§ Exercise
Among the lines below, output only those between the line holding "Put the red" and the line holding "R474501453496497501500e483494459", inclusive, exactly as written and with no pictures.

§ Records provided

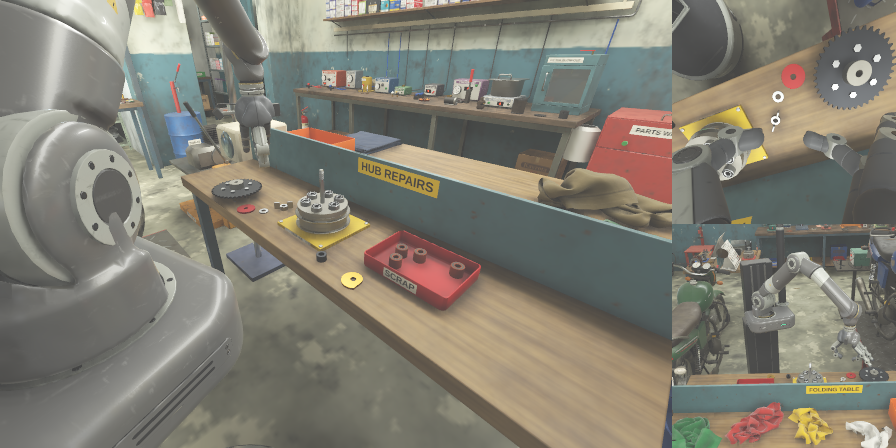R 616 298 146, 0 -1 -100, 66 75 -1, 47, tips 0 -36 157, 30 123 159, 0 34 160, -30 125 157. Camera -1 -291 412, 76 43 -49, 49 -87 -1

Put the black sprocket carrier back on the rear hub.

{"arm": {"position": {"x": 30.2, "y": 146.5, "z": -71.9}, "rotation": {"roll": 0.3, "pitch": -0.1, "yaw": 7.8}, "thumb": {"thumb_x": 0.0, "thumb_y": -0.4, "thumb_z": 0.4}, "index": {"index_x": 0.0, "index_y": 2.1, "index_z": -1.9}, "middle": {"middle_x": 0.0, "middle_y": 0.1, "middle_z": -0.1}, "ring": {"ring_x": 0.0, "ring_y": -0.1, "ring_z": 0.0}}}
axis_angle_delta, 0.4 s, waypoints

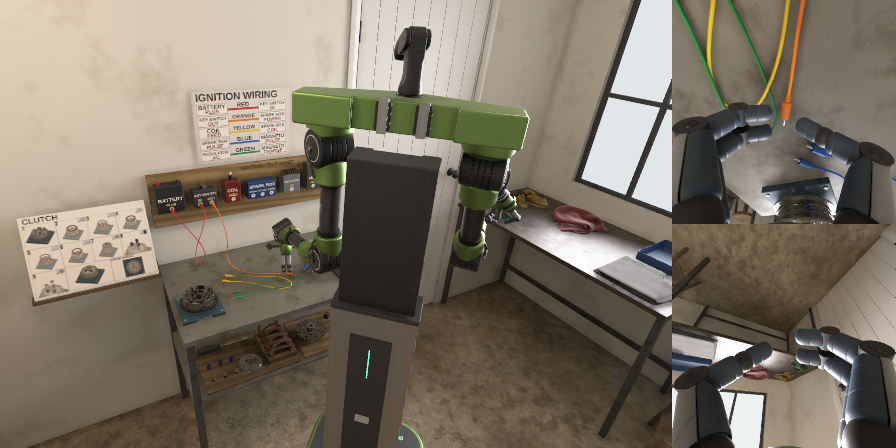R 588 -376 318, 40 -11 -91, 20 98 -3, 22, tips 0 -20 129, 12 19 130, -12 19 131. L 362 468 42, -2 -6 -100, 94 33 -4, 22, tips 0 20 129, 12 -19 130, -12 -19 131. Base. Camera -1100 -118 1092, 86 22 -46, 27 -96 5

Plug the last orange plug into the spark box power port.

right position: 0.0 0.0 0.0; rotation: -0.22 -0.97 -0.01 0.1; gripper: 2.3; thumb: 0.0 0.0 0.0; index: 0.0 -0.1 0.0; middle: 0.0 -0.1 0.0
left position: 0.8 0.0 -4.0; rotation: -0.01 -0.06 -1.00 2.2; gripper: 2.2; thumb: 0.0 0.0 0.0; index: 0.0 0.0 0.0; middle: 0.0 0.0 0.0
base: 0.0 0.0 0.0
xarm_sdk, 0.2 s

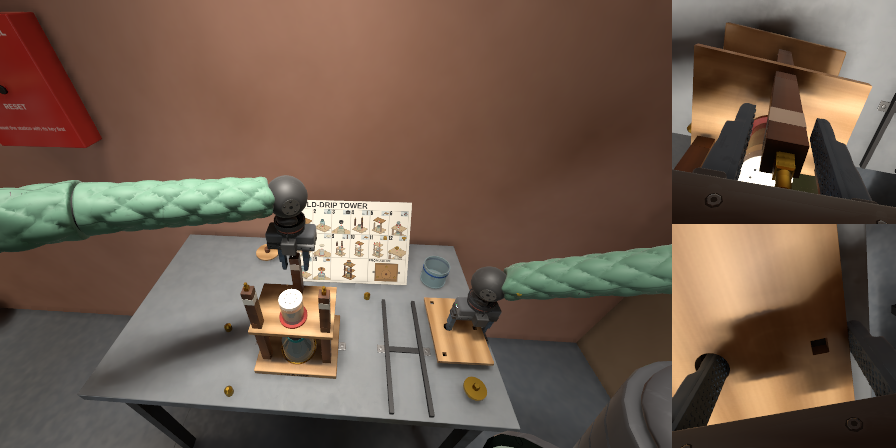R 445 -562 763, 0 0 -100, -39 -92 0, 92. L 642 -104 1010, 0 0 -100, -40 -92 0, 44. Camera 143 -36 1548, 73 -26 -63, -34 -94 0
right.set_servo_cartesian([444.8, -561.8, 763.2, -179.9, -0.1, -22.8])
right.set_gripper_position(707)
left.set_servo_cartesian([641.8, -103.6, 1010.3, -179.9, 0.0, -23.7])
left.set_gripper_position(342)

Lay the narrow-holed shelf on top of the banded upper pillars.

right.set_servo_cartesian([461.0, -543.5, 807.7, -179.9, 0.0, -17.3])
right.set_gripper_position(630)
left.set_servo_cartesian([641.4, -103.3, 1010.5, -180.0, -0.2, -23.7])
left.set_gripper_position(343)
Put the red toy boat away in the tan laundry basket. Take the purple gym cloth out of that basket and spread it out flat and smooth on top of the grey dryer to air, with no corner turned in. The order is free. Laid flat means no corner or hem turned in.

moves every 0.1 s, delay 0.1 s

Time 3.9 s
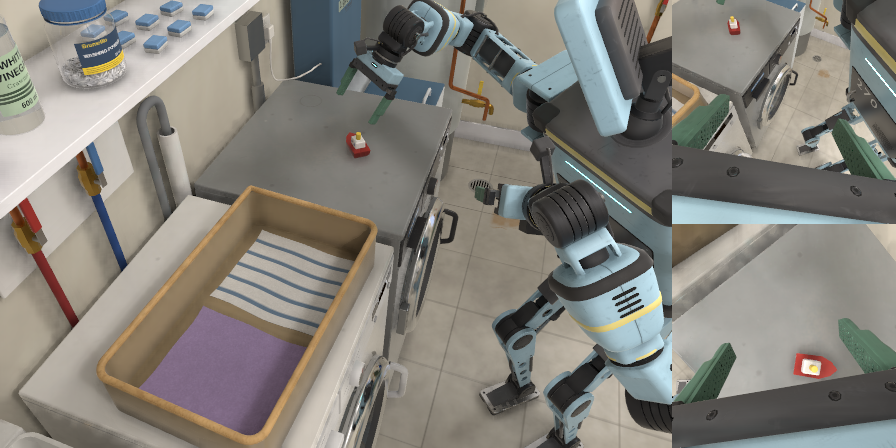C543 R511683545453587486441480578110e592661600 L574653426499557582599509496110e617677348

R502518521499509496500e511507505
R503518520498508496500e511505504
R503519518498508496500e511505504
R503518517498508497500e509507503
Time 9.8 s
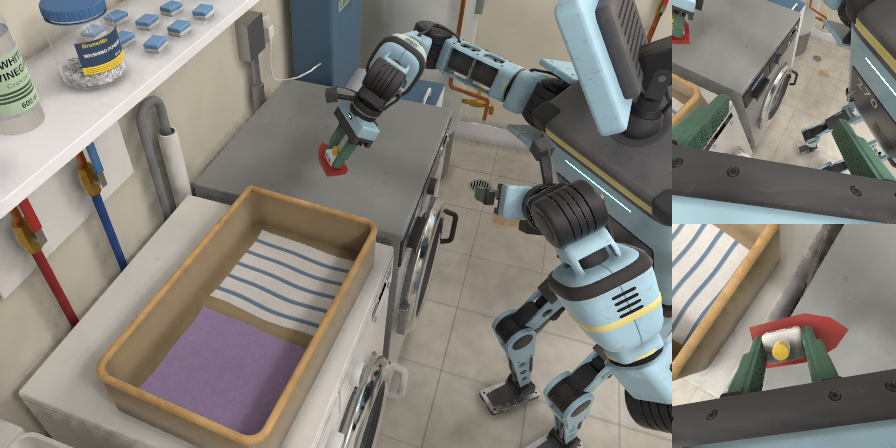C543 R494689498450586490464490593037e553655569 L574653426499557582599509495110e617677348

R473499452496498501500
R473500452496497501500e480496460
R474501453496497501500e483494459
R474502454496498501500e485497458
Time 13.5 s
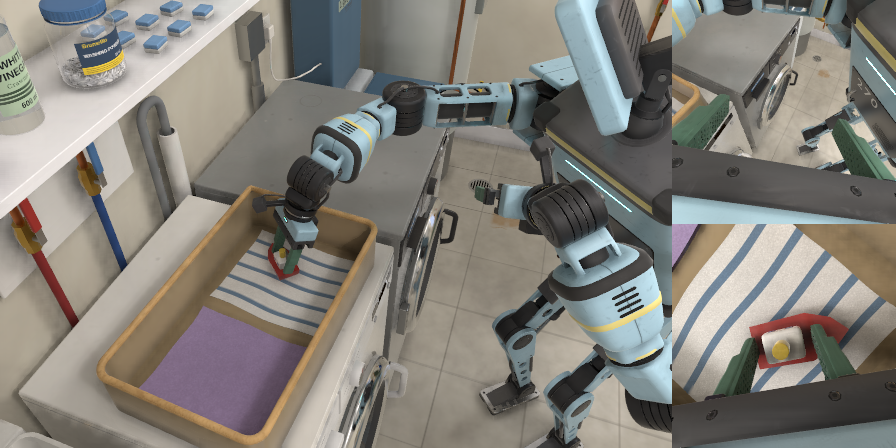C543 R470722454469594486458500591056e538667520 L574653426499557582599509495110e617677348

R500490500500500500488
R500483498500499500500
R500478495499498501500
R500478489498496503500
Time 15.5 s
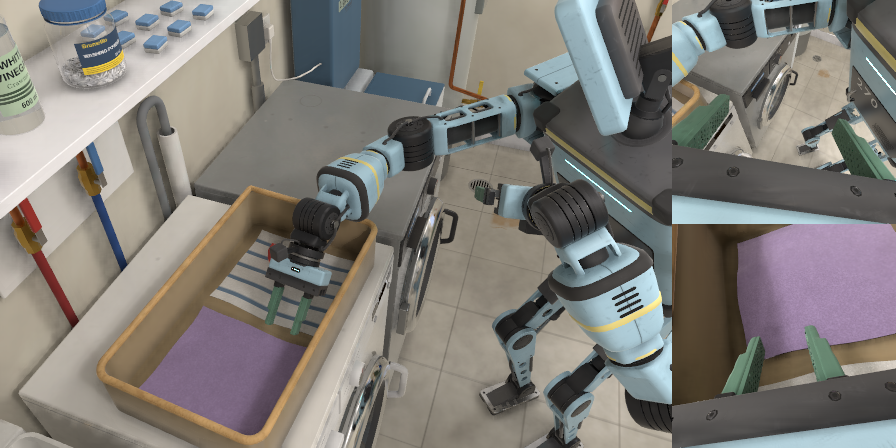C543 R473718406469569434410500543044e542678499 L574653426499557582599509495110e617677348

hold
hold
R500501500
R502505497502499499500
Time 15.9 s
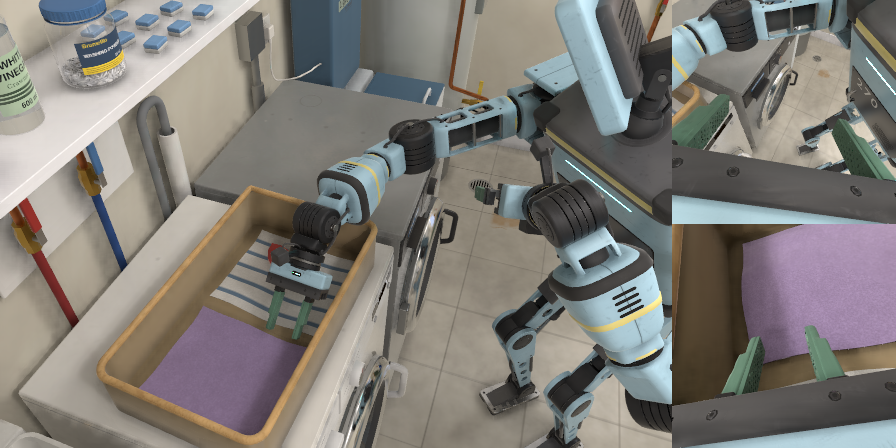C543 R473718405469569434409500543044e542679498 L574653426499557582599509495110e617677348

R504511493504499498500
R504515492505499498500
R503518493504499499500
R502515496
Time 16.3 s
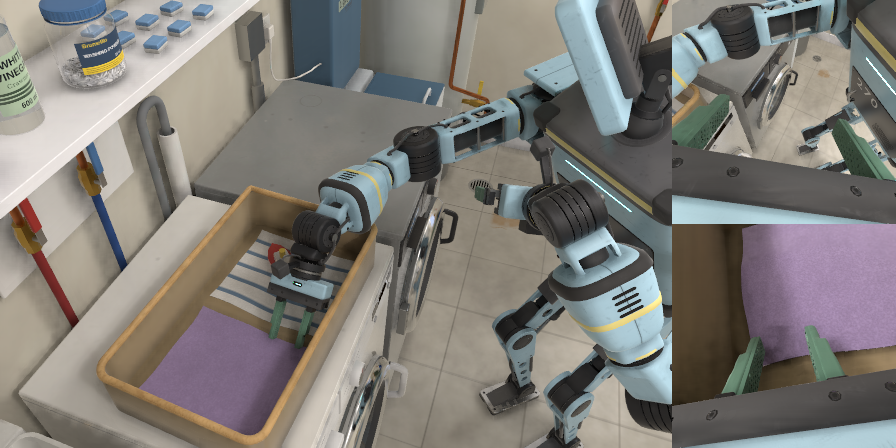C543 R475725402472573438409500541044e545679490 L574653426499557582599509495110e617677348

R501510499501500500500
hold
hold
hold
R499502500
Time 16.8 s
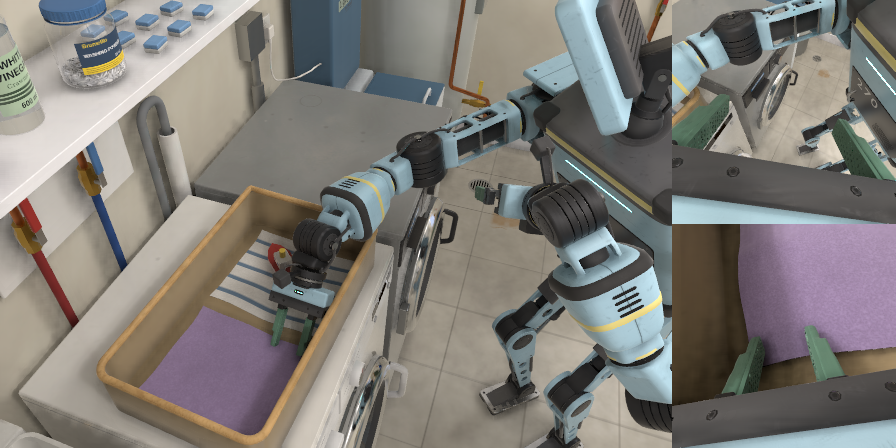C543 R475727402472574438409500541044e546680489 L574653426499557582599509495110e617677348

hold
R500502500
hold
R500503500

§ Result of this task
Put the red toy boat away in the tan laundry basket. Take the purple gym cloth out of that basket and spread it out flat and smooth on top of the grey dryer to air, with no corner turned in. The order is free. Laid flat means no corner or hem turned in.

moves every 0.1 s, delay 0.1 s

Time 3.9 s
C543 R511683545453587486441480578110e592661600 L574653426499557582599509496110e617677348

R502518521499509496500e511507505
R503518520498508496500e511505504
R503519518498508496500e511505504
R503518517498508497500e509507503
Time 9.8 s
C543 R494689498450586490464490593037e553655569 L574653426499557582599509495110e617677348

R473499452496498501500
R473500452496497501500e480496460
R474501453496497501500e483494459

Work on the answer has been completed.